We needed to cover quite an amount of “territory” with only four cards, but we decided to concentrate on the mid-range, i.e. expel the weakest and strongest models. The reason for such a decision is obvious – even an IT layman can deduce that a 50€ graphics card will hardly make a difference between a 1.6 GHz and a 4 GHz CPU. It's the same situation vice versa – even a quad-core CPU cannot realise the full potential of a Radeon HD 3870X2, let alone weaker models. Anyway, the bottom of our selection was the Radeon HD 3650 with 256 MB of RAM, installed in many configurations with a popular price tag. Following it is a Radeon HD 3850, which is a serious opponent to GeForce 8600GTS and presents the best possible buy in the ~120€ segment. One step ahead, we have the GeForce 9600GT, Nvidia's newest and the prime representative of GeForce 9 series.
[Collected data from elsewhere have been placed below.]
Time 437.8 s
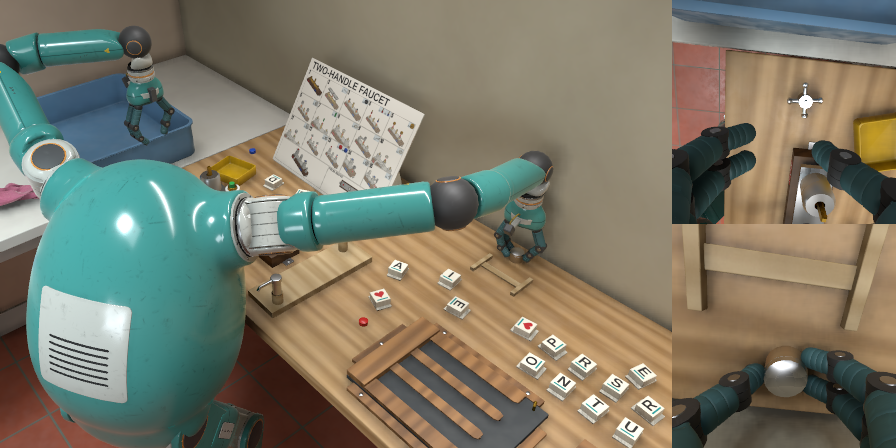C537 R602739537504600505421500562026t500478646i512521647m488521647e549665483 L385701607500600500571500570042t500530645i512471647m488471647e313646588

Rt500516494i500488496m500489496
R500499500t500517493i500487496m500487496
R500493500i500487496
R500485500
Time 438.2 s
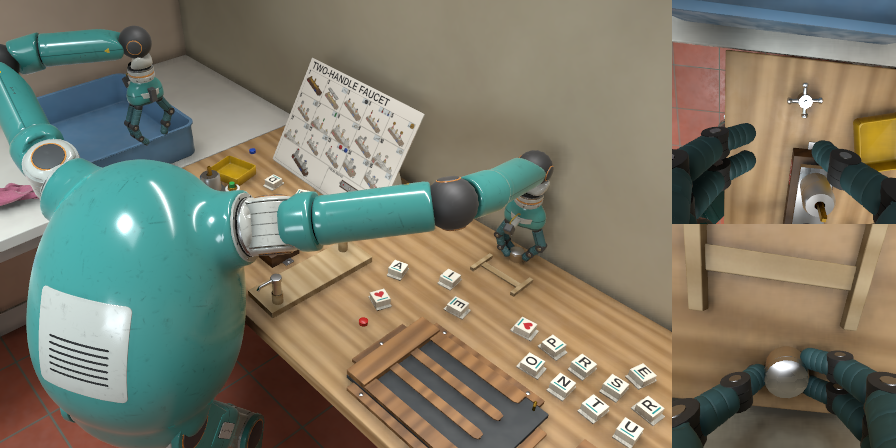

We chose GeForce 8800GTS 512 MB as the strongest model. This palette was the optimal one, and by increasing the number of models, we would probably get a more precise, but insignificantly better analysis.

What it looks like

Have a look at the charts and all your questions will be answered. To start with the weakest card tested, the HD 3650. This card is targeting gamers who play in 1024x768, so it was quite a torture to test it here for its limited number of ROPs and a generally weak GPU. Naturally, the processor cannot help much here and scaling is basically non-existent. However, it was noted that Celeron scored lower results with this card than other CPUs. The first of the “more serious” CPUs, Pentium E2180, already provides benefit for the card, but that's about as high as it gets. Although it might seem to you that the strongest processor (the Q6600) provides much better performance, have in mind that the price difference is ~130€, and that is an amount of money that can get you a far better graphics card. The following two cards are quite similar in terms of CPU: GPU ratio, so we can state that the E8200 is definitely the optimal solution for them. One should note, however, that the E2180 is also a more than decent choice, since it provided comparable performance as well. If you are prone to overclocking, you are in for a treat, since the E2180 can be clocked at much higher frequencies than the default one. The 8800GTS doesn't make a huge difference between the E8200 and the Q6600, but the E2180 is too small a fry to keep up with this GPU.

Four cores against two?

If you are not too familiar with the topic, it has probably surprised you that dual-core CPUs often had better results than the quad-core one. This should not stun you, because quad-core optimization is still not that present, which automatically reduces the gains in performance. Very well, but how can the quad-core be slower than a dual-core processor? Well, the E8200 is clocked 400 MHz higher than the Q6600, and the new 45 nm production process give it certain instruction improvements which speed it up a little bit in addition. Advantages of Q6600 simply cannot be seen in applications which don't make use of it. Therefore, if money is a limiting factor for you, invest in a better graphics card rather than a quad-core CPU.